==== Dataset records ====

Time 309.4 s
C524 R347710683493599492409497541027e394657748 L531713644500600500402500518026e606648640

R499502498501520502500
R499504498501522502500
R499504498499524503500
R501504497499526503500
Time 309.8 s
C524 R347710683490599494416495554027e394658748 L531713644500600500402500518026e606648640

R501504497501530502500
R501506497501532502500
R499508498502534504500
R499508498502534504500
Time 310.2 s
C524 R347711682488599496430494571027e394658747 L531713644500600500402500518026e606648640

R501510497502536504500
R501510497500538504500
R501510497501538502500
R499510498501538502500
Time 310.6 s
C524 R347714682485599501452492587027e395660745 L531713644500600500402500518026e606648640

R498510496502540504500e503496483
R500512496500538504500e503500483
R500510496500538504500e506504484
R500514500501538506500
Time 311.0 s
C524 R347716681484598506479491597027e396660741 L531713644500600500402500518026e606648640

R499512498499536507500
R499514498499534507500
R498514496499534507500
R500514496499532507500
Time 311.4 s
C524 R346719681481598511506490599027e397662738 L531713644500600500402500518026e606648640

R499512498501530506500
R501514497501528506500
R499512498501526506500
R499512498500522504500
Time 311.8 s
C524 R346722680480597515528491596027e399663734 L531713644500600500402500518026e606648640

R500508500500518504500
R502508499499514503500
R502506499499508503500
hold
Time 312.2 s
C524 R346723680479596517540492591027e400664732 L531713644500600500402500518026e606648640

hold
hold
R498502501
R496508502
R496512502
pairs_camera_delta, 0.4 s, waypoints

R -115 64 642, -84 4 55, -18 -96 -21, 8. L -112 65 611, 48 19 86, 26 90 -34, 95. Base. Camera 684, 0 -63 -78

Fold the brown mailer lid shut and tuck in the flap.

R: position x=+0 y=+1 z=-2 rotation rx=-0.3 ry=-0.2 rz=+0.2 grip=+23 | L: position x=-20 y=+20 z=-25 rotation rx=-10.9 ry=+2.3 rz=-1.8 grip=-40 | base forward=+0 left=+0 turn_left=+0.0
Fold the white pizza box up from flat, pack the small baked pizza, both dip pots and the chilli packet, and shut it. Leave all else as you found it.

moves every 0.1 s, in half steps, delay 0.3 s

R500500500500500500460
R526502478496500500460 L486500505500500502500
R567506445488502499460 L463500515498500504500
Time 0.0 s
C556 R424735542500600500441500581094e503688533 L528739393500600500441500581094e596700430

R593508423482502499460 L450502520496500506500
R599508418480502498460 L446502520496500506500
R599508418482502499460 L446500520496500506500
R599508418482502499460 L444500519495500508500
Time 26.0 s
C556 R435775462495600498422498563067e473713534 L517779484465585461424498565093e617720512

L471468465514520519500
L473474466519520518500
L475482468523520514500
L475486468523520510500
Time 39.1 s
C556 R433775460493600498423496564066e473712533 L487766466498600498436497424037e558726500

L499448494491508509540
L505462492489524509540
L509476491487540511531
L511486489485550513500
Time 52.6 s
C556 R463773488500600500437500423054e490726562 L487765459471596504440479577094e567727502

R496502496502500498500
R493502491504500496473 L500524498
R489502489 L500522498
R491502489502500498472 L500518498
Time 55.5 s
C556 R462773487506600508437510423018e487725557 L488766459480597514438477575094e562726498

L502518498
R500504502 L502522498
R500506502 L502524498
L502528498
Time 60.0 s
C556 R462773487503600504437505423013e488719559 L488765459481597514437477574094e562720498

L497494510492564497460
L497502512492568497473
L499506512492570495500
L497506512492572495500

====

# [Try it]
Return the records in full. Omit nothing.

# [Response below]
Time 309.4 s
C524 R347710683493599492409497541027e394657748 L531713644500600500402500518026e606648640

R499502498501520502500
R499504498501522502500
R499504498499524503500
R501504497499526503500
Time 309.8 s
C524 R347710683490599494416495554027e394658748 L531713644500600500402500518026e606648640

R501504497501530502500
R501506497501532502500
R499508498502534504500
R499508498502534504500
Time 310.2 s
C524 R347711682488599496430494571027e394658747 L531713644500600500402500518026e606648640

R501510497502536504500
R501510497500538504500
R501510497501538502500
R499510498501538502500
Time 310.6 s
C524 R347714682485599501452492587027e395660745 L531713644500600500402500518026e606648640

R498510496502540504500e503496483
R500512496500538504500e503500483
R500510496500538504500e506504484
R500514500501538506500
Time 311.0 s
C524 R347716681484598506479491597027e396660741 L531713644500600500402500518026e606648640

R499512498499536507500
R499514498499534507500
R498514496499534507500
R500514496499532507500
Time 311.4 s
C524 R346719681481598511506490599027e397662738 L531713644500600500402500518026e606648640

R499512498501530506500
R501514497501528506500
R499512498501526506500
R499512498500522504500
Time 311.8 s
C524 R346722680480597515528491596027e399663734 L531713644500600500402500518026e606648640

R500508500500518504500
R502508499499514503500
R502506499499508503500
hold
Time 312.2 s
C524 R346723680479596517540492591027e400664732 L531713644500600500402500518026e606648640

hold
hold
R498502501
R496508502
R496512502
pairs_camera_delta, 0.4 s, waypoints

R -115 64 642, -84 4 55, -18 -96 -21, 8. L -112 65 611, 48 19 86, 26 90 -34, 95. Base. Camera 684, 0 -63 -78

Fold the brown mailer lid shut and tuck in the flap.

R: position x=+0 y=+1 z=-2 rotation rx=-0.3 ry=-0.2 rz=+0.2 grip=+23 | L: position x=-20 y=+20 z=-25 rotation rx=-10.9 ry=+2.3 rz=-1.8 grip=-40 | base forward=+0 left=+0 turn_left=+0.0
Fold the white pizza box up from flat, pack the small baked pizza, both dip pots and the chilli packet, and shut it. Leave all else as you found it.

moves every 0.1 s, in half steps, delay 0.3 s

R500500500500500500460
R526502478496500500460 L486500505500500502500
R567506445488502499460 L463500515498500504500
Time 0.0 s
C556 R424735542500600500441500581094e503688533 L528739393500600500441500581094e596700430

R593508423482502499460 L450502520496500506500
R599508418480502498460 L446502520496500506500
R599508418482502499460 L446500520496500506500
R599508418482502499460 L444500519495500508500
Time 26.0 s
C556 R435775462495600498422498563067e473713534 L517779484465585461424498565093e617720512

L471468465514520519500
L473474466519520518500
L475482468523520514500
L475486468523520510500
Time 39.1 s
C556 R433775460493600498423496564066e473712533 L487766466498600498436497424037e558726500

L499448494491508509540
L505462492489524509540
L509476491487540511531
L511486489485550513500
Time 52.6 s
C556 R463773488500600500437500423054e490726562 L487765459471596504440479577094e567727502

R496502496502500498500
R493502491504500496473 L500524498
R489502489 L500522498
R491502489502500498472 L500518498
Time 55.5 s
C556 R462773487506600508437510423018e487725557 L488766459480597514438477575094e562726498

L502518498
R500504502 L502522498
R500506502 L502524498
L502528498
Time 60.0 s
C556 R462773487503600504437505423013e488719559 L488765459481597514437477574094e562720498

L497494510492564497460
L497502512492568497473
L499506512492570495500
L497506512492572495500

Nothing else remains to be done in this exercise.